The Bottom 10 Companies
Now let’s review the bottom 10 companies. As you can see, many of these companies make widgets or have huge supply chains, like DHL. One surprising one is First Solar. We will take a look at the sustainability of the renewables supply chain later.
The last one on the list is Casio. Oh how you have fallen!
My favorite watch growing up was a Casio, with a great little calculator, timer, and water resistant screen. The precursor of the Apple Watch.
A quick look at the home page is nearly the reverse of Schneider Electric. Lots of shiny metal watches and flashy jewelry. An initial look at the Casio web pages left me wondering if they had even heard of sustainability.

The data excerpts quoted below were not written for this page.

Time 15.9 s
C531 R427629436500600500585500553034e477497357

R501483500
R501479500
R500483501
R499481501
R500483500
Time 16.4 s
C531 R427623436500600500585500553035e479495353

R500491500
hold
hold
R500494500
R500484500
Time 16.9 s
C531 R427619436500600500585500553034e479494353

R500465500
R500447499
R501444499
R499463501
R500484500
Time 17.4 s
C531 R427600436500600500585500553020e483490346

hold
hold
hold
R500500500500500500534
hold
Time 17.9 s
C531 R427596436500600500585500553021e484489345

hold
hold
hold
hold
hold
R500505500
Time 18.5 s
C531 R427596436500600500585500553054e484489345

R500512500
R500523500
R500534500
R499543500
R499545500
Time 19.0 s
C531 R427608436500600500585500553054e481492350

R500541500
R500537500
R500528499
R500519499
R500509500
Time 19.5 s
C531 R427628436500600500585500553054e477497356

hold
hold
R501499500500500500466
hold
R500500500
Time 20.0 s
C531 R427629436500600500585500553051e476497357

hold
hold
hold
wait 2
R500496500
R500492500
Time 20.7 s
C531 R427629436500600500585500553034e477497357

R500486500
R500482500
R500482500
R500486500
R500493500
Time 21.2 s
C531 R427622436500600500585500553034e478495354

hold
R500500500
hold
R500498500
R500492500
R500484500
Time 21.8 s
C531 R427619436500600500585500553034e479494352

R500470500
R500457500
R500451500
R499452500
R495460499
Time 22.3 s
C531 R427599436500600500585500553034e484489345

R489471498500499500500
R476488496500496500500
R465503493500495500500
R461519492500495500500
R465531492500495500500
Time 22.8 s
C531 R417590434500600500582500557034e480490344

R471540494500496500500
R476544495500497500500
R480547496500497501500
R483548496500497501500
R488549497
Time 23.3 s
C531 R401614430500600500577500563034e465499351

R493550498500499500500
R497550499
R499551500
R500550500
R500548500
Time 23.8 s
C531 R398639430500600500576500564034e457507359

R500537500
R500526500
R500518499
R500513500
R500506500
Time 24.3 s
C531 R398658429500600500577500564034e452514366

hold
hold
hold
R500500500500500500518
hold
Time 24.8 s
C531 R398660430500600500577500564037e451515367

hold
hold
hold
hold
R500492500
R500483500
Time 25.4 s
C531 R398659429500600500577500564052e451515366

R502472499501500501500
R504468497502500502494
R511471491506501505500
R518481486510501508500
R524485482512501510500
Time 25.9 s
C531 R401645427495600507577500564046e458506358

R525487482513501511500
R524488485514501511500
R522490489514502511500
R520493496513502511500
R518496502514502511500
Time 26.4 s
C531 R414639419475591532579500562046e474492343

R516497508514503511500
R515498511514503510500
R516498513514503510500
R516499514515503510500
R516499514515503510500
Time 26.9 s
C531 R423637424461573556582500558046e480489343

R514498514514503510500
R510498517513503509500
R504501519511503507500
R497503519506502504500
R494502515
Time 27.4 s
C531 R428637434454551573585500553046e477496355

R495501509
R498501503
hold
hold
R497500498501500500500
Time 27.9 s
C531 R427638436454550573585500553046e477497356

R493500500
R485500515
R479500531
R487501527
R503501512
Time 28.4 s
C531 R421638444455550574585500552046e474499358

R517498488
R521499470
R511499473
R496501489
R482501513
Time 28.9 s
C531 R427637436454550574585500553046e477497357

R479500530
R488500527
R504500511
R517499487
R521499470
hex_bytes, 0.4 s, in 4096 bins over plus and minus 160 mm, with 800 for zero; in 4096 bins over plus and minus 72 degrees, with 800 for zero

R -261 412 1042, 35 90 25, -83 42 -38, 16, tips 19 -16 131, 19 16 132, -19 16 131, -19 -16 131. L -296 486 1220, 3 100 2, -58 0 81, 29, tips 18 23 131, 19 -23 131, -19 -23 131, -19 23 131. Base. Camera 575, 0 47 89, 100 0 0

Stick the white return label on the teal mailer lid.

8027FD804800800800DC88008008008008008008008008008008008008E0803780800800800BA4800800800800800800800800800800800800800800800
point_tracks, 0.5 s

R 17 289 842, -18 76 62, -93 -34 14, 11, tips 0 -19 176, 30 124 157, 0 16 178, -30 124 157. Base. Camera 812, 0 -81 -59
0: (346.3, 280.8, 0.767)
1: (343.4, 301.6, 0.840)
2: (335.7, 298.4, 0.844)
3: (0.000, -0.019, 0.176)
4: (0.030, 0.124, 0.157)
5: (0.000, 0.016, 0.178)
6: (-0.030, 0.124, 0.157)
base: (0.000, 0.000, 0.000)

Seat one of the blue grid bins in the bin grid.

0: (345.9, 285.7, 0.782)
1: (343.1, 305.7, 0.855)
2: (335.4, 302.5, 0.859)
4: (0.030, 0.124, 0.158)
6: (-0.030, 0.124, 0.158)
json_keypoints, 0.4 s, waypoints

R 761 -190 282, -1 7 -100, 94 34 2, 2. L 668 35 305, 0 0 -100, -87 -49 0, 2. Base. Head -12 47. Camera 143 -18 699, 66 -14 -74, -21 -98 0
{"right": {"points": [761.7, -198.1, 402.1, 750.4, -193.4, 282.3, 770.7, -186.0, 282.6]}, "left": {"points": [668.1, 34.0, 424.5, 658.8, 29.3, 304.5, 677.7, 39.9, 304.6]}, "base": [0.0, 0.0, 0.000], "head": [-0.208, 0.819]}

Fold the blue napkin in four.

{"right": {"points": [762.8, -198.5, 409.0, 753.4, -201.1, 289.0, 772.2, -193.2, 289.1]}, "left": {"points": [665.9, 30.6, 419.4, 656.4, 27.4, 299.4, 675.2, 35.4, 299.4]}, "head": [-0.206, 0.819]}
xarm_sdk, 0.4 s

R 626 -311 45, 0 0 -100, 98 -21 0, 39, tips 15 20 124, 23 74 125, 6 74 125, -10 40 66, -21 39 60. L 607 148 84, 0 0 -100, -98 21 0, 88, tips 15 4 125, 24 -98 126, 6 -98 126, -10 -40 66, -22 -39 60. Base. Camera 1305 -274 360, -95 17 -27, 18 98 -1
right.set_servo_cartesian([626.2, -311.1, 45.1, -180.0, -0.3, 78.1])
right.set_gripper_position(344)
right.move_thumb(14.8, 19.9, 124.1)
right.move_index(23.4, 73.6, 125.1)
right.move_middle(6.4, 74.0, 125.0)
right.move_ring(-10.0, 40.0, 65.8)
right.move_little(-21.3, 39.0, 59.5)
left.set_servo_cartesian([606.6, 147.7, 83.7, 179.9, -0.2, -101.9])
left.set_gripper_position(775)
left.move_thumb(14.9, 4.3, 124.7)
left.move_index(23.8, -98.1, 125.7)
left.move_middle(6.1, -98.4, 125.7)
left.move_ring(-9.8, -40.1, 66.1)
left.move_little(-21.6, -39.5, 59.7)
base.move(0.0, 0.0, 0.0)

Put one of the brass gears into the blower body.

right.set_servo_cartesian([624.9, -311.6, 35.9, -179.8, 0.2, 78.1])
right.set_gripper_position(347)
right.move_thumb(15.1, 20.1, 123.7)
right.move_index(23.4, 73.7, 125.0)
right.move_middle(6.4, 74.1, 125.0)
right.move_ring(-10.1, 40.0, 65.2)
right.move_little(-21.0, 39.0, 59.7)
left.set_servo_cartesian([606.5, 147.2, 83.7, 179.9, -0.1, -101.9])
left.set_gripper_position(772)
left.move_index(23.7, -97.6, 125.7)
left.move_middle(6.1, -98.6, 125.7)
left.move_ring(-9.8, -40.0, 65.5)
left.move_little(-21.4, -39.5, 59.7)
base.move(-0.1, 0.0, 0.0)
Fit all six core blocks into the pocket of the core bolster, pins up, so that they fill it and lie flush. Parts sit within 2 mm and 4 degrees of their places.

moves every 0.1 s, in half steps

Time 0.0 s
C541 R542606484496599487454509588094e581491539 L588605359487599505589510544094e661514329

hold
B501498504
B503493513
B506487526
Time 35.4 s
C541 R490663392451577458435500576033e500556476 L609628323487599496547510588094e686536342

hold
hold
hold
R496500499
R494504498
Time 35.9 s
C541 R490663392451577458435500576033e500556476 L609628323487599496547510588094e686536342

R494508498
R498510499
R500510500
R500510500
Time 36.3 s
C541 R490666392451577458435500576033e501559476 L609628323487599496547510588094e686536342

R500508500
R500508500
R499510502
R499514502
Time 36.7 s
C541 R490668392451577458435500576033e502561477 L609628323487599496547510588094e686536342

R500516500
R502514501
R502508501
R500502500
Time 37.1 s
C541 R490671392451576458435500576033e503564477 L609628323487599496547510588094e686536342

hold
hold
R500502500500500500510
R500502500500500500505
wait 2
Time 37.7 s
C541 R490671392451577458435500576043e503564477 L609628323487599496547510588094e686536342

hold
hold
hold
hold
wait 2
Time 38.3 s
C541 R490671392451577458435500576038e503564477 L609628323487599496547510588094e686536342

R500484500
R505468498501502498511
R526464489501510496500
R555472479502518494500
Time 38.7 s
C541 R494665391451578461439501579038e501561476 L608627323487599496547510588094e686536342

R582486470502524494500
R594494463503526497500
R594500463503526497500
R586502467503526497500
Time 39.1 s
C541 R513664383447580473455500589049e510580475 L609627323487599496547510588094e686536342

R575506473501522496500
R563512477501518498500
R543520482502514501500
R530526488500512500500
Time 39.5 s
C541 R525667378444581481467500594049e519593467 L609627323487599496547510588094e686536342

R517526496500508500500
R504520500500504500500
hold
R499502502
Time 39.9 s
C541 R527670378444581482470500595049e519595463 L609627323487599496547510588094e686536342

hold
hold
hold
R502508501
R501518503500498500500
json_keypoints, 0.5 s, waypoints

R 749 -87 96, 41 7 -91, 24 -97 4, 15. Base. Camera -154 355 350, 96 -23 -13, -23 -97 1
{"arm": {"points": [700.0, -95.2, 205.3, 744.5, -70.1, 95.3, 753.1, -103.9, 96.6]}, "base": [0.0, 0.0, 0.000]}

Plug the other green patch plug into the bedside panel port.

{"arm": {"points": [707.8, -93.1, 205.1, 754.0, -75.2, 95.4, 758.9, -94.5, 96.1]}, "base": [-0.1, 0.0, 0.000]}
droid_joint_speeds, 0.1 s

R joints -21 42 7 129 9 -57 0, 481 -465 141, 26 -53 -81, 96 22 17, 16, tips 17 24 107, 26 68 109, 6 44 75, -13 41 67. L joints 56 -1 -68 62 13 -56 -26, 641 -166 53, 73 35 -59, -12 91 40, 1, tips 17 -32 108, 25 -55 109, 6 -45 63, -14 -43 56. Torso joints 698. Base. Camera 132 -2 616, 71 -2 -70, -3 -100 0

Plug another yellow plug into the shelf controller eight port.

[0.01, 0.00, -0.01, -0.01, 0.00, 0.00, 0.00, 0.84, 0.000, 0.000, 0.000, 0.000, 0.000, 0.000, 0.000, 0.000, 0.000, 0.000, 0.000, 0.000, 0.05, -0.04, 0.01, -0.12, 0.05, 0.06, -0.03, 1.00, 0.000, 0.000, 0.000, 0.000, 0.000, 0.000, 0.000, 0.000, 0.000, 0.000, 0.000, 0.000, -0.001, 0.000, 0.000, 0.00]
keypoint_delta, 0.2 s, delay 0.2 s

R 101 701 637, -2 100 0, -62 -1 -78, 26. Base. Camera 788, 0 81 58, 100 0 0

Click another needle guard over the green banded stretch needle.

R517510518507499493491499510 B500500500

Then I found their corporate site.
First, their last news article on sustainability was from almost a year ago. Going through their sustainability initiatives made me think back to my original days working on climate change in 2011, small and slow steps towards sustainability. Key successes included:
Achieved 93.9% recycling rate for entire Casio Group.
Adopting paper based packaging over plastic. Now this is a good one and something that would help if every company adopted it.
Increase the use of sustainable paper to 100% by FY2031. Yawn.
A majority of Casio’s CO2 emissions are from the purchase of goods and services, under what are called Scope 3 emissions. Limited progress has been made on addressing these emissions, and for companies that make physical products this might be one of the most important sources of emissions.
For example, this includes the sources of materials for watches, like metals and minerals that are mined. Similarly transportation of materials to Casio is a significant source of carbon emissions that have not been addressed.
Not taking actions towards reducing Scope 3 emissions is often seen as a way to kick the can down the curb, reducing the responsibility of the company to take action.
According to the Carbon Disclosure Project, a company’s Scope 3 emissions can amount to more than 11 times of their direct emissions, thus often representing the largest lever companies possess to reduce their impact on climate change. The Boston Consulting Group found that only 10% of global firms comprehensively measured and reported scope 3 emissions.
According to the MSCI climate database, 45% of the firms reporting their scope 3 emissions receive an ESG rating of AAA or AA, while only 21% of non-reporting firms receive that. At the same time more than half of procurement leaders fear they could be greenwashing “unintentionally” due to a lack of confidence in Scope 3 reporting, which most consider a “best guess” exercise.
Actually Holding Companies Accountable
If you read our last article “Do Companies Want to Be Sustainable?” you will remember that governments are creating policies that will result in real and meaningful fines when companies greenwash.